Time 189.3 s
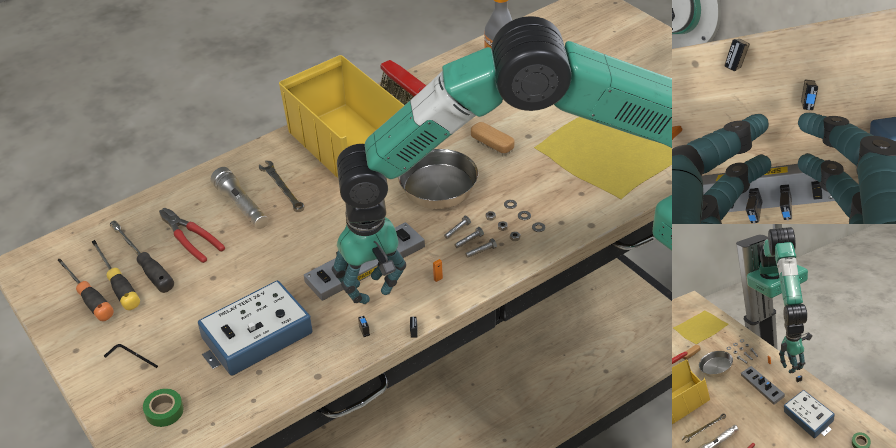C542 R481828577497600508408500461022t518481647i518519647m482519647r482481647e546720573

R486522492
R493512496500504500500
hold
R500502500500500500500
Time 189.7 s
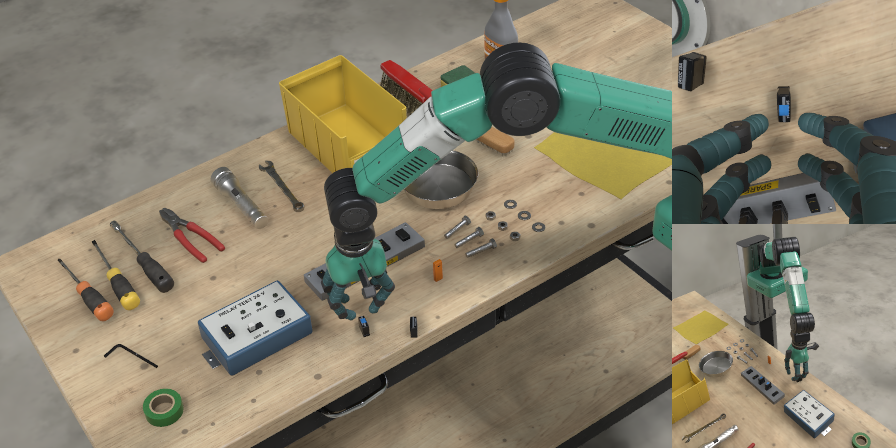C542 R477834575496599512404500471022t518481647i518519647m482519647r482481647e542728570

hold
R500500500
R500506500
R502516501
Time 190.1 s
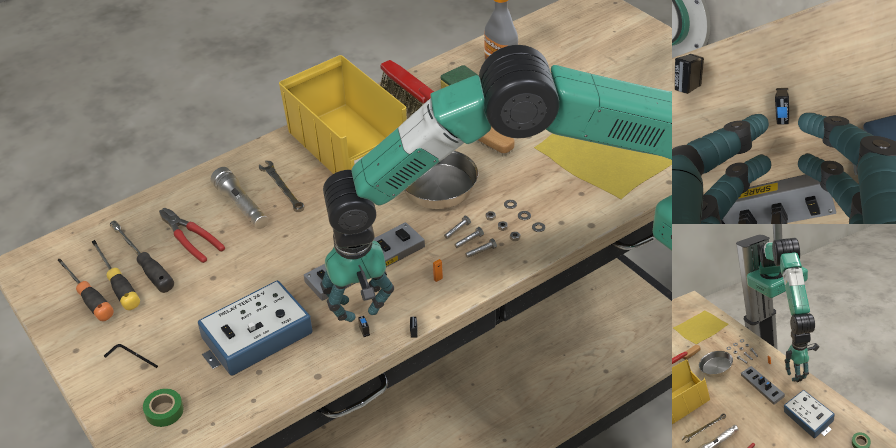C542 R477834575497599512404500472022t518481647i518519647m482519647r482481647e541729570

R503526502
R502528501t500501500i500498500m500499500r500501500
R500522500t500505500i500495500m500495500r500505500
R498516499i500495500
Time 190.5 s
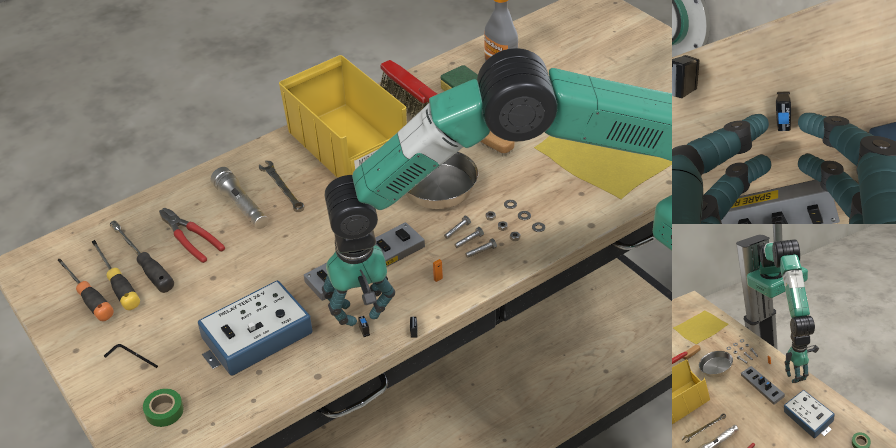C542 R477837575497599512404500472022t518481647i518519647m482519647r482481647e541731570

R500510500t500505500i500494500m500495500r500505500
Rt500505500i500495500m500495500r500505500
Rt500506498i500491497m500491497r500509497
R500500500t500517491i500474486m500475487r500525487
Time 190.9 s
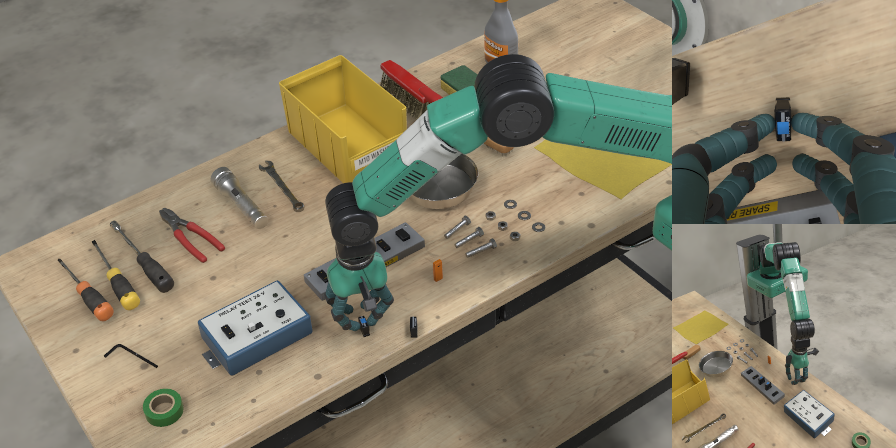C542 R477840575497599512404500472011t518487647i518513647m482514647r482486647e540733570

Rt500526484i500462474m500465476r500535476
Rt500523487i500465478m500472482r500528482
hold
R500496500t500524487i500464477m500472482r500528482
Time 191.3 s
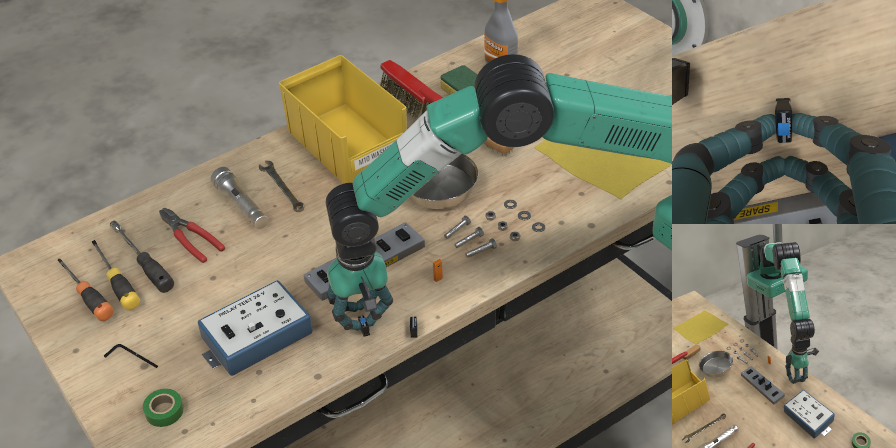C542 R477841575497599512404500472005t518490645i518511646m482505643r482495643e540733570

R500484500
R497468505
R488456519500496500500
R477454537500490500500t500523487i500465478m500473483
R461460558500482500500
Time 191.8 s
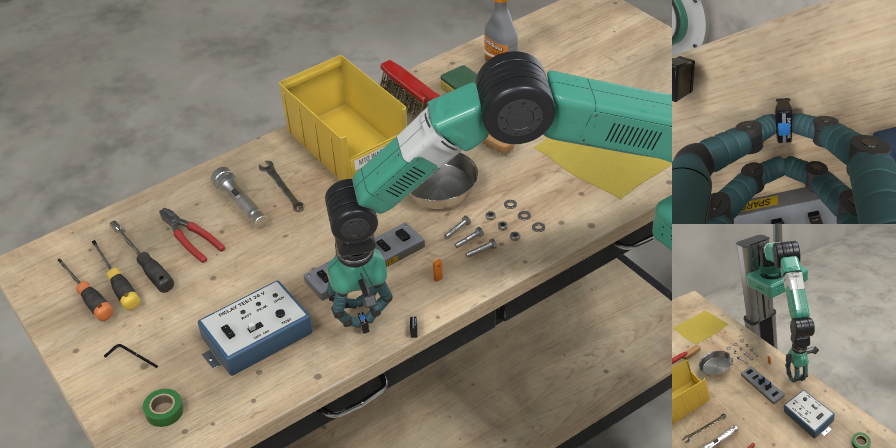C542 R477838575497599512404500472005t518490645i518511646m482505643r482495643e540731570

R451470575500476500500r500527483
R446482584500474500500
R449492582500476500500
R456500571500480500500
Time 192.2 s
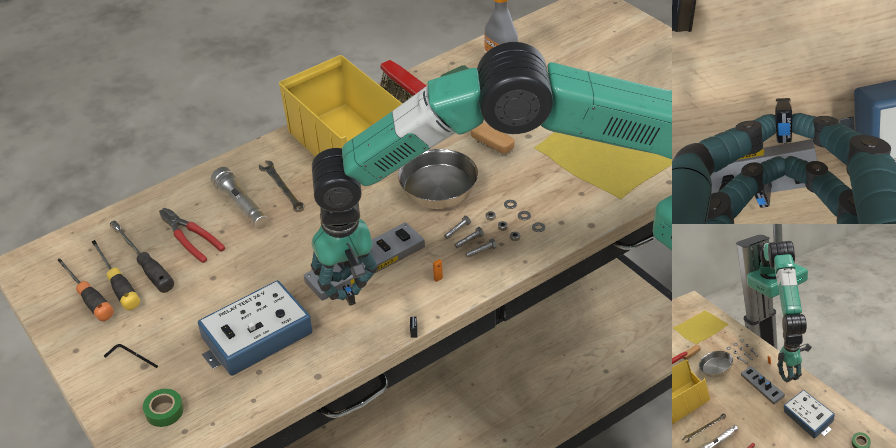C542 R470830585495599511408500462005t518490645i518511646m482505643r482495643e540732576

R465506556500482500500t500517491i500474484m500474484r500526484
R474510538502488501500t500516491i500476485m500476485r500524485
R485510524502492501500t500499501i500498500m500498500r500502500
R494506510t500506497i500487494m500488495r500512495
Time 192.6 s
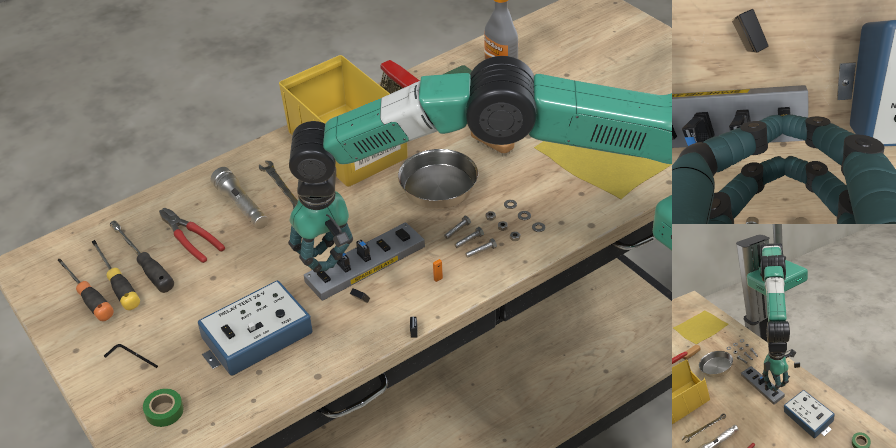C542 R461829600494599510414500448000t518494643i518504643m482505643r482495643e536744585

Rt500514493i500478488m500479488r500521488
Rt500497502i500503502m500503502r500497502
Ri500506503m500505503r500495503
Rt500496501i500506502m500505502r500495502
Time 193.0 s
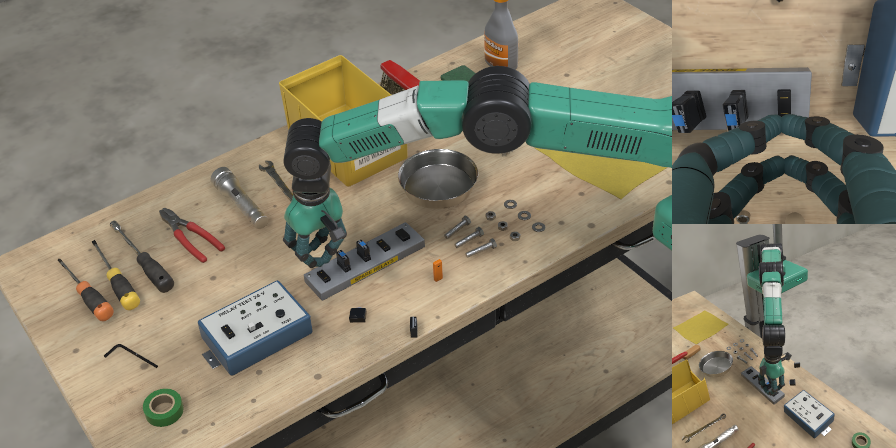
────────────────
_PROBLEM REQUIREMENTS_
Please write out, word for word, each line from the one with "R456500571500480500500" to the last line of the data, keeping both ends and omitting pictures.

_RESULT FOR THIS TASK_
R456500571500480500500
Time 192.2 s
C542 R470830585495599511408500462005t518490645i518511646m482505643r482495643e540732576

R465506556500482500500t500517491i500474484m500474484r500526484
R474510538502488501500t500516491i500476485m500476485r500524485
R485510524502492501500t500499501i500498500m500498500r500502500
R494506510t500506497i500487494m500488495r500512495
Time 192.6 s
C542 R461829600494599510414500448000t518494643i518504643m482505643r482495643e536744585

Rt500514493i500478488m500479488r500521488
Rt500497502i500503502m500503502r500497502
Ri500506503m500505503r500495503
Rt500496501i500506502m500505502r500495502
Time 193.0 s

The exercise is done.